The following data structure will be used to demonstrate the principles described in this post:

#light

type TKey1 = int list
type TKey2 = int
type TValue = string

// Do not want to open namespaces to avoid introducing unwanted CLR types into scope
type KVP<'K,'V> = System.Collections.Generic.KeyValuePair<'K,'V>
type IEnumerable = System.Collections.IEnumerable
type IEnumerable<'T> = System.Collections.Generic.IEnumerable<'T>
type IEnumerator = System.Collections.IEnumerator
type IEnumerator<'T> = System.Collections.Generic.IEnumerator<'T>

type CustomDataStructure =
  { model: Map<TKey1, Map<TKey2, TValue>> }

  static member Empty with get() = { model = Map.Empty }

Next, an instance of this data structure can be constructed using the following code:

let m =
  let data =
       Map.Empty
    |> Map.add [1;2] (   Map.Empty
                      |> Map.add 1 "value ([1;2]->1)"
                      |> Map.add 2 "value ([1;2]->2)"
                     )
    |> Map.add [1;3] (   Map.Empty
                      |> Map.add 4 "value ([1;3]->4)"
                      |> Map.add 5 "value ([1;3]->5)"
                     )
    |> Map.add [2]   (   Map.Empty
                      |> Map.add 7 "value ([2]->7)"
                      |> Map.add 8 "value ([2]->8)"
                     )
  {model = data}

Challenge: Enumerate over the contained elements only

The requirement is to provide an IEnumerable<TValue> implementation.

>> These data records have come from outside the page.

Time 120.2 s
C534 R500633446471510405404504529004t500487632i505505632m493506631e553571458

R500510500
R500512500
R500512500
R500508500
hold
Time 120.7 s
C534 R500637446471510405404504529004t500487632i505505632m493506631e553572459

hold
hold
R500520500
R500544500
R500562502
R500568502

Approach 1: Implementing the interfaces

In F#, it is possibe to augment types (excluding type abbreviations) with interface declarations.  The challenge with this first approach is how to create an appropriate IEnumerator<TValue> object.  The state of the object must be mutable because it must selectively iterate from each of the contained Map instances.  (An alternative would be to pre-create a new sequence containing all the elements of the desired sequence but the second approach below gives a better but similar solution).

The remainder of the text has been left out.